When in the 1990s he met the members of the all-accommodating religious movement of Reverend Sun Myung Moon, he found acceptance and something more exciting; marriage.

Mlingo’s marriage to a Korean spinster Maria Sung with the blessing of Sun Myung Moon became by far the single most serious threat to the Catholic tradition of celibacy for priests and a rallying point for fellow priests unable to openly demand for it.

In 2002 Bishop Mlingo was virtually incarcerated by the Vatican, held incommunicado while Maria Sung held vigil and fasting outside the Vatican, demanding for her husband. Milingo was to later denounce his marriage to Maria Sung using the denunciation as a ploy to get out of the clutches of the Vatican. He was later to surface in New York with his wife where he founded ‘Married Priests now!,’ a married priests’ movement. Stung by the recalcitrance, the Vatican excommunicated him.

Married Priests now!’ comes at an opportune time in Catholic history. The church has in the past decade been dogged by costly gay sex scandals that have resulted in legal challenges and compensations that have sometimes threatened to bankrupt dioceses, even in cash-rich America. It is estimated that the Catholic Church has paid $2 billion in damages and out-of-court settlements in the last 50 years or so. There were 691 new accusations in 2007 alone, according to an annual report from the U.S. Conference of Catholic Bishops.

Marriage is certainly on the table to solve the sin of the catholic clergy. The agony of Rome is probably not so much because of this sort of salvation but the messiah who brings it; Korean Reverend Sun Myung Moon and wife Hak Ja Hak Moon.

Reverend Moon and his wife have openly declared themselves Messiah, the returned Christ. They have also broken their own record in the Guinness Book of records for having married the most people at a single event. Last year in New York, they launched a project to have a parallel Abel-type U.N that would be constituted by representatives of religions and leaders of conscience. The Vatican does not recognize Reverend Moon nor does it endorse his movement.

The Moons teach that the dividing line between heaven and hell is how morally people use their sex organs. Bishop Milingo seems to have enjoyed his lesson extremely well and he has chosen to use his sexual endowment before he sees his Maker, the reason he and wife participated at such an event in 2001, thereby endorsing Moon’s cause.

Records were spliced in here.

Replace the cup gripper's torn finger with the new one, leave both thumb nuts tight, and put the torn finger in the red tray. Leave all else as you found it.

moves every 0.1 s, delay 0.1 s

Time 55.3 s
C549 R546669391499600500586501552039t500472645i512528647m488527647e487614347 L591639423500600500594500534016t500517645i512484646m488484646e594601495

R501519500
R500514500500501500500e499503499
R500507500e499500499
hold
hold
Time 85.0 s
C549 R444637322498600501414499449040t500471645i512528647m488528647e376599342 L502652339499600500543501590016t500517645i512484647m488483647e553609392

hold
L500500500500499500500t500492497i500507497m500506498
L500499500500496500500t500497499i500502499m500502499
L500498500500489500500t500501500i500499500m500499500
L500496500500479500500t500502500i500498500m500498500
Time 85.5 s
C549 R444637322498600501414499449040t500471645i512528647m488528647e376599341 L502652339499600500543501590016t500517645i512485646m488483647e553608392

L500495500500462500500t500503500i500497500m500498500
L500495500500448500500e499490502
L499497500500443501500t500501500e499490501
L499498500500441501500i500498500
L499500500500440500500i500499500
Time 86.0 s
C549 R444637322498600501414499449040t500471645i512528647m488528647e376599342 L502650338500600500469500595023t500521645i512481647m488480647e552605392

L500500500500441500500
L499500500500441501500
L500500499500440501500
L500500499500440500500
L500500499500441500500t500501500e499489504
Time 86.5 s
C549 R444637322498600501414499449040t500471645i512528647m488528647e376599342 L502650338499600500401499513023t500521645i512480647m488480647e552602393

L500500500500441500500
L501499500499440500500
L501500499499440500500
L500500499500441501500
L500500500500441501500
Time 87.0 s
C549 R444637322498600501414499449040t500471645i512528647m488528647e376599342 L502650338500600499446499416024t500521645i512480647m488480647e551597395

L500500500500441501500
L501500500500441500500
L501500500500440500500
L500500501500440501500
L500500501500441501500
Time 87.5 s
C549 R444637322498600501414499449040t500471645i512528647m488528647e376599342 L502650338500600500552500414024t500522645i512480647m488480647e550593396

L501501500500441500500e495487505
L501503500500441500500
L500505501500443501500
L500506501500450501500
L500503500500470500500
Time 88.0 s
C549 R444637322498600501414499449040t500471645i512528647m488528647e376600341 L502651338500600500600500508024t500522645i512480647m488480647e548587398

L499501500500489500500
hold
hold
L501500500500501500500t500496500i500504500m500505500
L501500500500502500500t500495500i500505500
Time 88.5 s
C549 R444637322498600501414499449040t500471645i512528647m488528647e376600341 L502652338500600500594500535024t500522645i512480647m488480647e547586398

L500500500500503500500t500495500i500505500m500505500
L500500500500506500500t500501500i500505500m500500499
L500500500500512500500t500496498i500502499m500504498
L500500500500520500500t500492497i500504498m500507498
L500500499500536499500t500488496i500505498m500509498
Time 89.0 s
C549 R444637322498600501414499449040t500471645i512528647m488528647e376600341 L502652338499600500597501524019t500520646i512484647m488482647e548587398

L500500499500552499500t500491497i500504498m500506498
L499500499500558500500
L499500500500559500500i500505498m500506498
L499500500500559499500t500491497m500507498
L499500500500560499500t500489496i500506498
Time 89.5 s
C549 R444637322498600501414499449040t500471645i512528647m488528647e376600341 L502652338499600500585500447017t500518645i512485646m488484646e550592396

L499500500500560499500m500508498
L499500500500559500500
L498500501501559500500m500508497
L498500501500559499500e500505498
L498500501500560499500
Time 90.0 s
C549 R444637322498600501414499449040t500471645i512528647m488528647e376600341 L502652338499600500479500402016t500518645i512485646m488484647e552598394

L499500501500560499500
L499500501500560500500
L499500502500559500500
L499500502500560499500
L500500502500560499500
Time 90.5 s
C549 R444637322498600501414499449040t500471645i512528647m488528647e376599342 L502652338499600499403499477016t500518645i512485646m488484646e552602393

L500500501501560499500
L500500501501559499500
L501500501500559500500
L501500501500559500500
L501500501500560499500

Milingo, however, insists he has not left the Catholic Church and his movement is not a schism, but instead wants to bring back other married priests to a clergy-depleted Catholic Church. There is an estimated 150,000 such priests who have gone underground after getting married.

He contends there is space for married clergy in the church and no one is going to stop him and others sympathetic to his cause to occupy it. His organization ‘Married priests now!’ to help him achieve this goal is being embraced by many priests. Pope Benedict XVI’s promise to weed out pedophile priests will only hand Bishop Mlingo more recruits for his ‘Married Priests Now’ movement.

If the Vatican fights this popular movement they will be faced with more and more rebellion and possible alienation from millions of their faithful especially in Africa who disparage gay sex and instead support the idea of married priests. On the other hand, if they accept it, they will plunge into uncharted waters and have to endorse the marriage traditions of Reverend Sun Myung Moon, Mlingo’s mentor.

If ever Bishop Mlingo is to pull off his stunt of making priests enjoy married life in the cassock, he will have to convince fellow bishops and other priests that a life of bums and bambinos may after all be the turn they missed on the road to the Kingdom of Heaven.